В деревне Следово, Дорогобужского уезда, на родине моей жены, нас встретили недружелюбно. Там в лесном краю земля доставалась великим трудом. Крестьяне боялись, что жена моя сначала поселится просто, вотрется, а потом потребует надела на всю семью. А потому квартиры себе найти мы нигде не могли. Но по летнему времени квартира нам была и не очень нужна. Мы поселились в одном лесном сенном сарае, и тут у ручья я начал свою охоту и обыкновенные сродные мне наблюдения.
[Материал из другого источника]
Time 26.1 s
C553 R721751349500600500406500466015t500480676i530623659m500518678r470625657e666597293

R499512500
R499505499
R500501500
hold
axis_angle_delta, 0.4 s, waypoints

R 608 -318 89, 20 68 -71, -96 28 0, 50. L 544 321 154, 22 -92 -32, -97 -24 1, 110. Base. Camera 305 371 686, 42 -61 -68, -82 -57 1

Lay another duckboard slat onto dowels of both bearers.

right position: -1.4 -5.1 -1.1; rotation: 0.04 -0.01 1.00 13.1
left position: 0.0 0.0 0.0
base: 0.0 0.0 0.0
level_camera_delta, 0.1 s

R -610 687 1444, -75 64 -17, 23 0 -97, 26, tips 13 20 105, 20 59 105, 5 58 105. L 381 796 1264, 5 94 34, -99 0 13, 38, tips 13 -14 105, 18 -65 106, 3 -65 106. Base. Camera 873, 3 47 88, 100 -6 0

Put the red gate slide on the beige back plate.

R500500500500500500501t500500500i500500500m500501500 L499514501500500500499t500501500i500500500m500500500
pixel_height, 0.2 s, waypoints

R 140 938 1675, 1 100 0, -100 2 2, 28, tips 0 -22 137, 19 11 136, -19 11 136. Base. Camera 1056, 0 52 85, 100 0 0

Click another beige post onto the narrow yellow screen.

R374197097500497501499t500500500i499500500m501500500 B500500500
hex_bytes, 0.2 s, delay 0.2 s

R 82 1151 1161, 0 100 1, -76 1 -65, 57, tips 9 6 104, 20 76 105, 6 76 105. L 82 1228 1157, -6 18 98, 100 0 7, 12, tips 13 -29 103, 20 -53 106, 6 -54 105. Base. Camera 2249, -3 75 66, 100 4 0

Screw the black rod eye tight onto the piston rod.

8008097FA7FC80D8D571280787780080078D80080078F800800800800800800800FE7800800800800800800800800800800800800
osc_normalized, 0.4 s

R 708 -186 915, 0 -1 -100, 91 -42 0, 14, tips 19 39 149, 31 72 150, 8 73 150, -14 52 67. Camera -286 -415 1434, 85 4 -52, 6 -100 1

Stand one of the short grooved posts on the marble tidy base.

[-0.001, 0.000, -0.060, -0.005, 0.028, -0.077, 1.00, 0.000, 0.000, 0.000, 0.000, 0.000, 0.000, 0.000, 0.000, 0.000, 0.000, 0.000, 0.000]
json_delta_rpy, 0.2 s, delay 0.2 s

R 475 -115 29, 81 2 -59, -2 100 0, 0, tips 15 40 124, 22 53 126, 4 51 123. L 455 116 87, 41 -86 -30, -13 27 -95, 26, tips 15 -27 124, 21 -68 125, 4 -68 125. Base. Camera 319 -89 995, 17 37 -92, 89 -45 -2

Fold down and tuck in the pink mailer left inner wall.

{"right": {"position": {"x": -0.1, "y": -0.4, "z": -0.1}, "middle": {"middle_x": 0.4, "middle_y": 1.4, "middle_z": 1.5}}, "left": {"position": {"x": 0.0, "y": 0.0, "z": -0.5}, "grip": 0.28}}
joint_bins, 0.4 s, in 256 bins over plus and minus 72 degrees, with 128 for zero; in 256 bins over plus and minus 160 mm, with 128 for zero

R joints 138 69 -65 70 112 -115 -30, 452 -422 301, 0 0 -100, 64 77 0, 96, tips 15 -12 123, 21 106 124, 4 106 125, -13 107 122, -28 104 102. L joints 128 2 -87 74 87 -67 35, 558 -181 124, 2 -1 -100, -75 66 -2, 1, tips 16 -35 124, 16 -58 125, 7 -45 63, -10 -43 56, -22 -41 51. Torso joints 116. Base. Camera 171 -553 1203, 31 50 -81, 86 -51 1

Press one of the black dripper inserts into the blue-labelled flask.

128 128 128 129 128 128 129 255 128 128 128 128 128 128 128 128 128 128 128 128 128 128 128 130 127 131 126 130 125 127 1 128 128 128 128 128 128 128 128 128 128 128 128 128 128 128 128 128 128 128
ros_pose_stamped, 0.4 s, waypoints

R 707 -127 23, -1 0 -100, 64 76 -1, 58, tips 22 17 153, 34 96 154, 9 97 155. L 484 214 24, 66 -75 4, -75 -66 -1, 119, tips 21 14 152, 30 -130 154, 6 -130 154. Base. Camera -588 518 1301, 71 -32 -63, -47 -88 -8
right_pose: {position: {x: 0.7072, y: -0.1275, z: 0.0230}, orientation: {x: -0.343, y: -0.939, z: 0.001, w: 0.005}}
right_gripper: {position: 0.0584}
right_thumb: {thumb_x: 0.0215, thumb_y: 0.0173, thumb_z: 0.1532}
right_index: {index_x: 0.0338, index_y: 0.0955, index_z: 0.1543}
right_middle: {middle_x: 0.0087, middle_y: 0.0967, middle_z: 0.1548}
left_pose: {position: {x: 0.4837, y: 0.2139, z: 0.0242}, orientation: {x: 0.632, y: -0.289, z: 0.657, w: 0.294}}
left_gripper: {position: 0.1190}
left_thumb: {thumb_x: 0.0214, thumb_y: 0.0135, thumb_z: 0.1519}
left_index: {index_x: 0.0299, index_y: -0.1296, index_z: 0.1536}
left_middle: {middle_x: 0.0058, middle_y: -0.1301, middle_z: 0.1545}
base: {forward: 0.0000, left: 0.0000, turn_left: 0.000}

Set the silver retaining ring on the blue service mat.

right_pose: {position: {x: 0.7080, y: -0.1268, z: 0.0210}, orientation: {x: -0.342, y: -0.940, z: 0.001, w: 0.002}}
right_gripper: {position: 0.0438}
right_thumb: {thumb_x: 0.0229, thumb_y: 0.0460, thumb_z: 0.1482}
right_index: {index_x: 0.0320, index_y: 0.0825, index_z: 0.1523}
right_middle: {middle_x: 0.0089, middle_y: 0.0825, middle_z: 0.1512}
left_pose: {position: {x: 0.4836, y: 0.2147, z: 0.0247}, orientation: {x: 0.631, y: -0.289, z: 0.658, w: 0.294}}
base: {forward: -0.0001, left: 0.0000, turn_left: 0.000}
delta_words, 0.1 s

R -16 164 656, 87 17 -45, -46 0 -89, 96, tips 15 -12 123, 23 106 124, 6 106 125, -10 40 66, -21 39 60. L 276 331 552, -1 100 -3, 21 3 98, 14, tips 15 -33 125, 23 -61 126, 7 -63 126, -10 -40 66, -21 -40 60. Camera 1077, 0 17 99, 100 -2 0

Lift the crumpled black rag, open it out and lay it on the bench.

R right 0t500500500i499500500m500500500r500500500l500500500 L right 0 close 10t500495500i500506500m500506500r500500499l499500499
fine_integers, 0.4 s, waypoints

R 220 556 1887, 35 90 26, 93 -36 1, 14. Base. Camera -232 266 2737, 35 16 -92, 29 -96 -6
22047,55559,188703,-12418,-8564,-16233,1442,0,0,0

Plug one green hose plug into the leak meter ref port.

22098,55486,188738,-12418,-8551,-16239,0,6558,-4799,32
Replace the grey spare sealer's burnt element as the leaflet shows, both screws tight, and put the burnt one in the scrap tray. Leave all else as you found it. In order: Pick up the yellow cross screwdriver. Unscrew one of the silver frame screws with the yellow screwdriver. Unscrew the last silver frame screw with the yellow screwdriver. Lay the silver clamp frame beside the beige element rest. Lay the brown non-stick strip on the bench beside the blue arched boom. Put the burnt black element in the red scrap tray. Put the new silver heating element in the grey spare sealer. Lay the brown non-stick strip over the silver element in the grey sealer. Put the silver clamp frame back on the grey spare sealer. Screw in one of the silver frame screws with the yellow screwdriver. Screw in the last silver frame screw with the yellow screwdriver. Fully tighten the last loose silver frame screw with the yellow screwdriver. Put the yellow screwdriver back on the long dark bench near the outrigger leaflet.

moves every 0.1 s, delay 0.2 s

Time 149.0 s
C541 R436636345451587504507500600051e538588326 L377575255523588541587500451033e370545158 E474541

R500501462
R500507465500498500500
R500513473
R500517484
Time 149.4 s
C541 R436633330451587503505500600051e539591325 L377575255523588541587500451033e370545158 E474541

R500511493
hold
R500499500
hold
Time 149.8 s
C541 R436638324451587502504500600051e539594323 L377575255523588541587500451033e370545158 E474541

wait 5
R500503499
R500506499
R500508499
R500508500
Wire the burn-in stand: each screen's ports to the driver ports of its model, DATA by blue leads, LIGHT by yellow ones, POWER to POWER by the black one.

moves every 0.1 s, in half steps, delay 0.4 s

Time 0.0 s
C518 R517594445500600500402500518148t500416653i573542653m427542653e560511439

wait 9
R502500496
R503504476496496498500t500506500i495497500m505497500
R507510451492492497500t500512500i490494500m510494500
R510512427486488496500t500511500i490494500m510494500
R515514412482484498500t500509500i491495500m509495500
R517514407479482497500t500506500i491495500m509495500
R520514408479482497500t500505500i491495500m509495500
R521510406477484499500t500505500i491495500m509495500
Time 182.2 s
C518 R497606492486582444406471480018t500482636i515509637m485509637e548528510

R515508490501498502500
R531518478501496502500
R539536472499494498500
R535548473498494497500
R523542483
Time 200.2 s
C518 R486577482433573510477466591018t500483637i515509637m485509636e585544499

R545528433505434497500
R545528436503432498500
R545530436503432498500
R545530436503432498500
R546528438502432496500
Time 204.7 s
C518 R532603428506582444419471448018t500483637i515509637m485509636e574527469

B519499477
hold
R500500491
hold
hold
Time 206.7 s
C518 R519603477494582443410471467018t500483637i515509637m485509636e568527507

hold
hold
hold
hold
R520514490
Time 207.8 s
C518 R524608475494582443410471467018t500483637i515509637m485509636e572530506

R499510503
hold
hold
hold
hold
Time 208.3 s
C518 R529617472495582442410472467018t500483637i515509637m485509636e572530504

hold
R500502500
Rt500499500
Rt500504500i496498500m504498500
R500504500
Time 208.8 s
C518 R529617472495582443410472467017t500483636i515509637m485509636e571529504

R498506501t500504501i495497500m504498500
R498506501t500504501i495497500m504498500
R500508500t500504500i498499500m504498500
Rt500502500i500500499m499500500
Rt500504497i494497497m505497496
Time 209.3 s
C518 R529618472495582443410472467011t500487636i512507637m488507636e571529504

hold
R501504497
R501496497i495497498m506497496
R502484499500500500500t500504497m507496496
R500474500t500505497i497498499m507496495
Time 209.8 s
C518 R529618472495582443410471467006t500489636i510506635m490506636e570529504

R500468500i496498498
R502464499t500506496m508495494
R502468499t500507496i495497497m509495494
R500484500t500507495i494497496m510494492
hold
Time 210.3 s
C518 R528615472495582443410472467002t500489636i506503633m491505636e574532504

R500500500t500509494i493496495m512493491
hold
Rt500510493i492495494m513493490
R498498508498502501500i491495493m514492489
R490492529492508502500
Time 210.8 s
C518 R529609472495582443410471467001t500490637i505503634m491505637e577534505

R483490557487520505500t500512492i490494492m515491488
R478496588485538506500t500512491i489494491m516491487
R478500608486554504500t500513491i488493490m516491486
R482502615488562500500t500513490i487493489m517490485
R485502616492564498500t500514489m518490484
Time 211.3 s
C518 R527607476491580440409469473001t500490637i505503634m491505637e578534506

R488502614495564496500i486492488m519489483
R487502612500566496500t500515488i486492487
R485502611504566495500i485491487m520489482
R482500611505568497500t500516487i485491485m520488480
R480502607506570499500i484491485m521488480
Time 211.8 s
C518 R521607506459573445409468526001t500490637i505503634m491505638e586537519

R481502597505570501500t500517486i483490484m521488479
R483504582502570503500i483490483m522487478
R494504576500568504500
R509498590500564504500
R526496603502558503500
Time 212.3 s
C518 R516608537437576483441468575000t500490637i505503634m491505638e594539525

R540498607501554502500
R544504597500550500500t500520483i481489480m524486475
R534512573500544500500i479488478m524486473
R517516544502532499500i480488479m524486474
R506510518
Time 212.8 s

Какое счастье доставили тут первые застреленные мной птицы! Издали увидали мои ребята, бросились встречать, выхватили уток, тетеревей, понесли к матери. Подумаешь, какое противное занятие щипать птиц, но жена моя щипала сияющая и говорила:
- Ну, не думала, никак не думала, что опять придется щипать.
В ручье был светлый омут, глубокий и в солнечных лучах там плавали красноперые рыбы. Сынишка мой их выхватил на личинки. Деревья шумели музыкально верхушками. Даже угрюмый куст можжевельника был доверху обвит повиликой и диким горошком. Да, это величайшее счастье, когда исчезает обман собственности, и на это место становится весь мир, как родной и прекрасный...
Я сделал большой список родни моей жены, разбросанной на огромном пространстве этого уезда и соседнего.